Food and spirituality have long been yoked, but aside from observing occasional periods of fasting, no religious group has ever said it would never eat anything again. We all know we must eat and drink to live. If we go much more than three days without water or a month or so with no food, we will die. Many organizations nobly work every day to get food to this world’s starving. The fact that thousands of children die of starvation every day is as vivid, and utterly tragic, a sign of this world’s broken condition as anything.
We know that right now famine and starvation persist in the world. There is a crisis in South Sudan which Presbyterian World Service & Development has been working to alleviate. Yet, this is only one of many places where people need food, they need help. They need a miracle of loaves and fishes to help sustain them. That is where we come in, as that miracle, providing the help required.

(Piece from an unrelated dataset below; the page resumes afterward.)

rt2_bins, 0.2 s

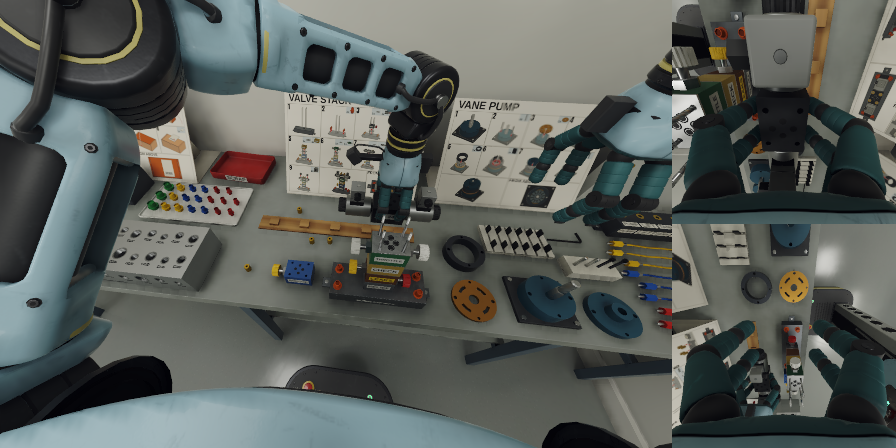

In this gospel account Jesus is surrounded by friends and strangers. All who are mourning the death of John the Baptist. Yet, within the story we see Jesus go out to the wilderness, to where things are wild and untamed. While there, in the midst of grief, Jesus brings healing, comfort, compassion and hospitality to all those who have joined him. In many places in the world today people similarly mourn and lament. Here in Cobourg and across the globe in places like South Sudan. We lament that people are hungry, we mourn those who have died due to hunger and malnourishment. Yet, in our gospel reading we find hope. A gospel reading which I believe was a large funeral celebration for a prophet, in it we find hope. We find healing, we find an alternate way to go forward.
Jesus brings healing and restoration to the world. That is the promise of the new covenant we have from God in Jesus Christ. Restored life, the promise of a new creation. Where hurts and pains will be tended. We are called to follow in the footsteps of Jesus and offer the same level of compassion. With the understanding that our actions are the work of God, that they bring about the kingdom. Amen.